シェルドンの返答は、くしゃみへの生理的な嫌悪感をまず説明してから、自分は陣痛を促すためではなく、ただそばにいて話し相手になるために来たのだと訂正する流れになっています。突拍子もない理屈を長々と語ったあとに、実はシンプルな気遣いを伝えているという展開も、シェルドンらしい独特の語り口です。奇妙な訪問が続く中で、シェルドンだけが素朴な気遣いを見せている点が、このやり取りの対照的な面白さです。

『ビッグバン★セオリー』流・覚え方のコツ

let me guess を覚えるコツは、「当ててみせる」という宣言のあとに、実際に相手の本音や行動をズバリ言い当てるという一連の流れをセットで覚えることです。手がかりから推理を語り出す前のひと言、というイメージを持つと定着しやすくなります。

バーナデットが友人たちの来訪目的を即座に見抜いた場面も、まさにこの「宣言してから言い当てる」流れそのものでした。相手の行動パターンに気づいたとき、let me guess という一言がすっと浮かんでくるようになれば、このフレーズを使いこなせている証拠です。

例文で覚える「let me guess」

友人への軽いツッコミから仕事の場面まで、let me guess を3つの例文で確認していきましょう。

Let me guess—you forgot your umbrella again.
(当ててみせるよ、また傘を忘れたんでしょう。)
相手の忘れ物を予想してからかう場面です。again を添えることで、同じ行動の繰り返しを見抜いている感じが強まります。

A: I have some news.
B: Let me guess—you got the job.
(A:知らせがあるんだ。)
(B:当ててみせるよ、採用されたんでしょ。)
相手の朗報を先に言い当てる場面です。相手の表情や雰囲気からすでに察している、という自信がこの言い方に表れます。

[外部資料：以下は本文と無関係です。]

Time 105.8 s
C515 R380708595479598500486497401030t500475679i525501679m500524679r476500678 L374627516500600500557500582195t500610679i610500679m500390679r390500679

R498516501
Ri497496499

Let me guess, the meeting got pushed back again.
(当ててみせるけど、また会議が延びたんでしょ。)
職場での予定変更を予想する場面です。ビジネスの場でも、呆れ混じりの軽い調子で使えます。

あわせて覚えたい関連表現

I bet
(きっと〜だと思う)
let me guess よりも断定的な言い方で、推測に対する自信の強さを前面に出す表現です。

I can tell
(分かる、察しがつく)
let me guess が推測の「過程」を演出する表現であるのに対し、I can tell は観察からすでに確信していることを示す言い方です。

knowing you
(あなたのことだから)
let me guess が個別の出来事をその場で言い当てる表現であるのに対し、knowing you は相手の性格や習性を前提にした言い方で、もっと長い付き合いを前提にしたニュアンスを持ちます。

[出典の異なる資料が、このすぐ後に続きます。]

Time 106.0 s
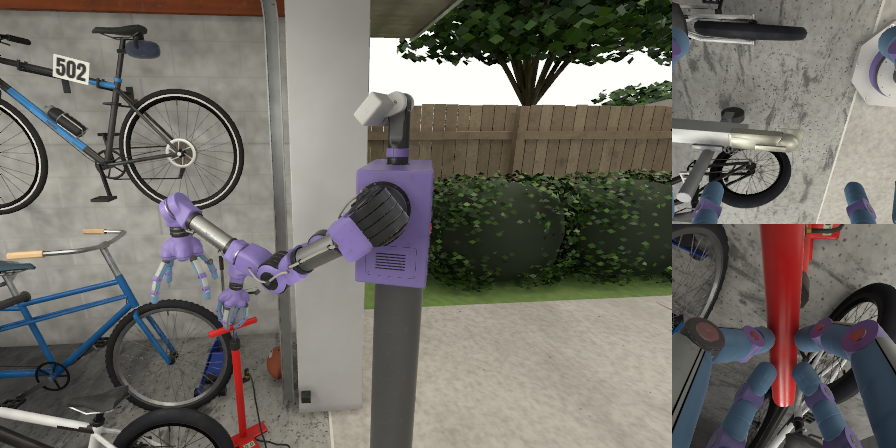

Note|let me guess / I bet / knowing you の使い分け

相手の行動や発言を先読みして言い当てる英語表現には、let me guess のほかに I bet や knowing you もあります。どれも似た場面で使われますが、焦点の当て方には違いがあります。

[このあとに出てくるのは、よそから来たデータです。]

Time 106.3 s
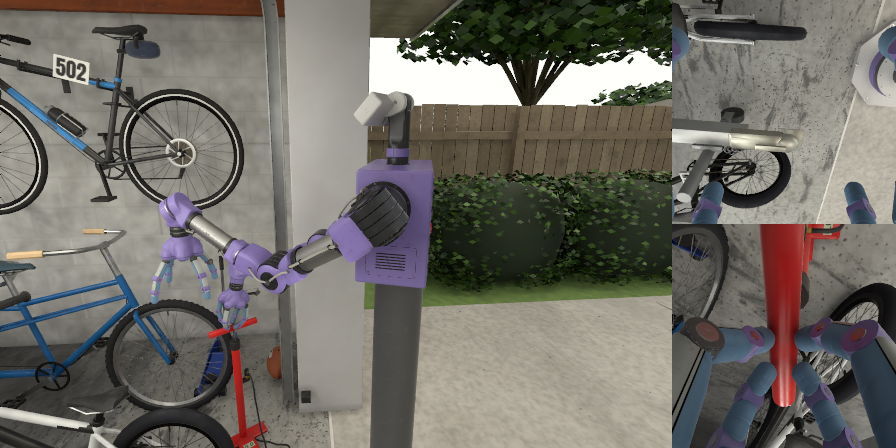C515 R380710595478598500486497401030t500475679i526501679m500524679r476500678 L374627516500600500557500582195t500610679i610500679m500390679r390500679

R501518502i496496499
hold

let me guess は、「これから推測を披露する」という過程そのものを前置きする言い方です。相手の反応を待たずに、自分の推理をあえて宣言してから言い当てる、そのひと手間に皮肉めいた面白さが生まれます。一方 I bet は、推測の過程を演出せず、最初から確信を込めて断定する言い方で、let me guess よりもストレートな響きを持っています。

knowing you はさらに違う角度の表現です。個別の出来事を言い当てるのではなく、「あなたという人のことをよく知っているから」という前提をまず示す言い方で、長年の付き合いや相手の性格そのものを根拠にしている点が特徴です。

バーナデットが使った let me guess は、友人たちの行動パターンをその場で読み解いて見せる、ちょっとした推理ショーのような響きを持っていました。同じ場面を knowing you に置き換えると、個別の行動よりも相手の人物像そのものに焦点が移り、ニュアンスが変わってきます。

どの表現を選ぶかによって、推測のプロセスを見せたいのか、確信そのものを伝えたいのかが変わってくる点を意識しておくと、場面に合った使い分けができるようになります。相手との関係の近さや、茶化したい度合いに応じて選び分けられるようになると、会話の引き出しがさらに増えていきます。

まとめ|先回りして言い当てる、ちょっとした推理ショー

let me guess は、相手が言おうとしていることや行動パターンを先回りして言い当てるときに使う表現です。「当ててみせる」という宣言のあとに推測を披露する一連の流れを覚えておけば、このフレーズの持つ皮肉めいたユーモアが自然と伝わってきます。

相手の忘れ物や言い訳を予想してからかうときも、朗報を先に言い当てるときも、この一言があれば深刻にならずに茶化すことができます。相手の行動パターンをよく見ているからこそ出てくる言い回しでもあります。

友人たちの奇妙な来訪目的を即座に見抜いたバーナデットの様子には、繰り返される行動パターンを冷静に読み切っている彼女らしい観察力が表れていると言えます。出産直前という慌ただしい状況でも、軽いユーモアで状況を受け止める余裕が感じられる場面でもあります。